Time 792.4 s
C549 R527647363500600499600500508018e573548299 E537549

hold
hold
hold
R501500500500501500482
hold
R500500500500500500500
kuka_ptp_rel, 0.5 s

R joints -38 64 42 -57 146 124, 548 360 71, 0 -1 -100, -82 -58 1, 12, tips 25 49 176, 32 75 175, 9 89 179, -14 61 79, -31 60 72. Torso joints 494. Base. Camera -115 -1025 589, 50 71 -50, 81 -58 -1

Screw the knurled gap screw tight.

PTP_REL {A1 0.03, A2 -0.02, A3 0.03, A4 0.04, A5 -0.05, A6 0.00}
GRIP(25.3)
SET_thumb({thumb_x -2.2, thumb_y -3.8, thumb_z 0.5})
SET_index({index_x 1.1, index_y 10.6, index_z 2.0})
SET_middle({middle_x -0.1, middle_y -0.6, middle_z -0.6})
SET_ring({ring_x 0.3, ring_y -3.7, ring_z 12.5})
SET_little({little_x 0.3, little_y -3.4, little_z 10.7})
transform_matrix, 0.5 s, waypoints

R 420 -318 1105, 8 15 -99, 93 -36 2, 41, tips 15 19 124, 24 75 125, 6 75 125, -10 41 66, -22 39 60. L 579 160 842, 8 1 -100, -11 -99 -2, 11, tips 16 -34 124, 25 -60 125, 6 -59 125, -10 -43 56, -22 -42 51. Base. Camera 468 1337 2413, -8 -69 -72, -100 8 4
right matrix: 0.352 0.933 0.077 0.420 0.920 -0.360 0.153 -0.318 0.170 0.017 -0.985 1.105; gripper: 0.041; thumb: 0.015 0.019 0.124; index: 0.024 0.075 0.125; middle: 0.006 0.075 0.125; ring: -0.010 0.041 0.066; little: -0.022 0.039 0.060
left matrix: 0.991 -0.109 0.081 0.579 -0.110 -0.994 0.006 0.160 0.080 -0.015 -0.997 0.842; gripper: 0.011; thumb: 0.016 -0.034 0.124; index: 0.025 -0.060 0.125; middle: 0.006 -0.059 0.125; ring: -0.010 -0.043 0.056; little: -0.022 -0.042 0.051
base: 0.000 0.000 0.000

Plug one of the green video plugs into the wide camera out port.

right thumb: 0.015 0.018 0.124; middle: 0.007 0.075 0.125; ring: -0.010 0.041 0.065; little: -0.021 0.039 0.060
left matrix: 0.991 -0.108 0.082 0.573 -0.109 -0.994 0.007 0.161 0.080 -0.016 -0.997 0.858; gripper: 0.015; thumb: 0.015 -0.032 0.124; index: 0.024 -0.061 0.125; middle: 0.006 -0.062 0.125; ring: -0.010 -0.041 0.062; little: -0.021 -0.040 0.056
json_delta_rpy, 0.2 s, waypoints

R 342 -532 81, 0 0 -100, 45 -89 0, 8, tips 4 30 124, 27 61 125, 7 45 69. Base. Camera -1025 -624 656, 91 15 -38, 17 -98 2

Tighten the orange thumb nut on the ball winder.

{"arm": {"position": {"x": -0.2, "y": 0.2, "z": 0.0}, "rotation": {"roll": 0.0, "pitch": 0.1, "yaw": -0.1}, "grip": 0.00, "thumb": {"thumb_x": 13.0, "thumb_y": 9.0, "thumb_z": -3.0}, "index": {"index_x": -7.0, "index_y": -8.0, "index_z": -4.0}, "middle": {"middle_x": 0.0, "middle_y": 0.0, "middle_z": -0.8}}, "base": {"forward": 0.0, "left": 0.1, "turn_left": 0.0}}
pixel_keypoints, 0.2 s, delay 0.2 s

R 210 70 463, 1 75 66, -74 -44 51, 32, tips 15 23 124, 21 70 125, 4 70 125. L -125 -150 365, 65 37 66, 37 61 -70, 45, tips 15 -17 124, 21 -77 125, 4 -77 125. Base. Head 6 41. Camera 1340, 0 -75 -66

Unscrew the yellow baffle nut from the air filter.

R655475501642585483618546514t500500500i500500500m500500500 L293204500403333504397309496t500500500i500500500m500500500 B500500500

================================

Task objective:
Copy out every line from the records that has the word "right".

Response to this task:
right matrix: 0.352 0.933 0.077 0.420 0.920 -0.360 0.153 -0.318 0.170 0.017 -0.985 1.105; gripper: 0.041; thumb: 0.015 0.019 0.124; index: 0.024 0.075 0.125; middle: 0.006 0.075 0.125; ring: -0.010 0.041 0.066; little: -0.022 0.039 0.060
right thumb: 0.015 0.018 0.124; middle: 0.007 0.075 0.125; ring: -0.010 0.041 0.065; little: -0.021 0.039 0.060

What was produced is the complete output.